General discussion on Training. How to get better on your erg, how to use your erg to get better at another sport, or anything else about improving your abilities.
-
Gammmmo
- Half Marathon Poster
- Posts: 2262
- Joined: March 26th, 2016, 1:12 pm
Post
by Gammmmo » May 25th, 2020, 2:58 am
Rod wrote: ↑May 25th, 2020, 1:40 am
I also added fast sessions to my schedule which Maffetone does advocate after a ''base building'' period of aerobic development and is also backed up by Seiler and his ''Polarised Training'' so was progressing nicely
As an aside, I followed a similar principle when doing running (was training mainly for a 70.3 tri but also did the odd 10K and HM) after a well-known user 'BarryP' on the tri forum Slowtitch fleshed out a plan that adhered to all this. Alot of people never moved beyond the first phase which was in a nutshell "run slowly little and often". Obviously a slight difference here with running because of the increased likelihood for injury and I was relatively untrained at running...I've simply not done enough running personally to know whether this was the
best approach for me for running but I did improve and had fewer injuries.
With erging I have found that some higher power work is essential...I seem to lose the
feel for a hard effort if I don't train much at or around that level.
Paul, 49M, 5'11" 83kg (sprint PBs HWT), ex biker now lifting
Deadlift=190kg, LP=1:15, 100m=15.7s, 1min=350m
Targets: 14s (100m), 355m+ 1min, 1:27(500m), 3:11(1K)
Erg on!
-
uk gearmuncher
- 500m Poster
- Posts: 76
- Joined: December 16th, 2019, 4:26 am
Post
by uk gearmuncher » May 25th, 2020, 4:37 am
Gammmmo wrote: ↑May 24th, 2020, 1:14 pm
The guy who started the thread...Rod, you may not be familiar with. He's low 60s and highly aerobic dominant. He's seen a tangible bump in performance e.g. ~15870m to ~16000m for the hour, since I think working with a coach. Whether you'd class that as dramatic or not is debateable. I'm wondering whether he's got this from the approach cited in his original post...it'd be interesting to hear of SOMEONE getting results with this approach. Suspect that more structure is partly helping. Whatever...bottom line...something has worked for him...and goodluck to him.

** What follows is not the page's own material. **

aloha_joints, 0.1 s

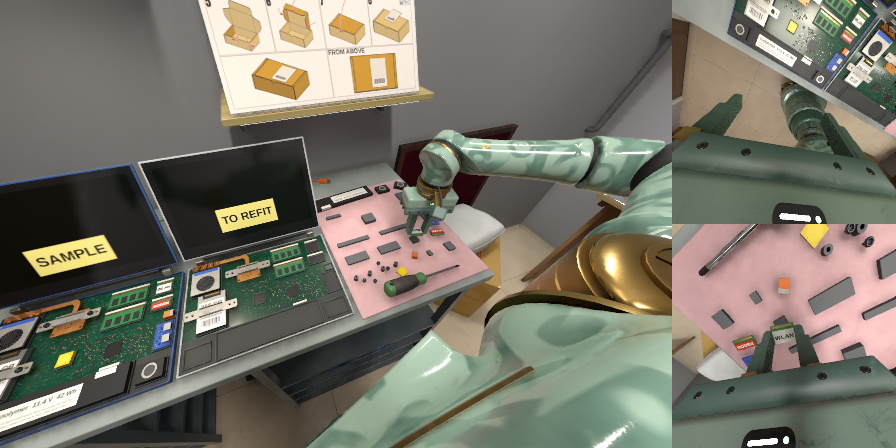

Yep, I read Rod Chinn's on facebook when they come up. At 60, any rise in performance is going to be unlikely - unless you're new to a sport or whose previous methods were that poor. Therefore the fact he's got such a gain is a real credit to what he's done and the instruction he's received. The trick is that I personally believe that optimised training is more science than art but having the knowledge to do this is hard to come by. The problem is we'll never truly know where his gains came from because the training puzzle is so multifaceted and complex that it's almost impossible to replicate the process from one person to another once you get beyond the superficial comparisons.
-
uk gearmuncher
- 500m Poster
- Posts: 76
- Joined: December 16th, 2019, 4:26 am
Post
by uk gearmuncher » May 25th, 2020, 4:48 am
Gammmmo wrote: ↑May 25th, 2020, 2:58 am
With erging I have found that some higher power work is essential...I seem to lose the
feel for a hard effort if I don't train much at or around that level.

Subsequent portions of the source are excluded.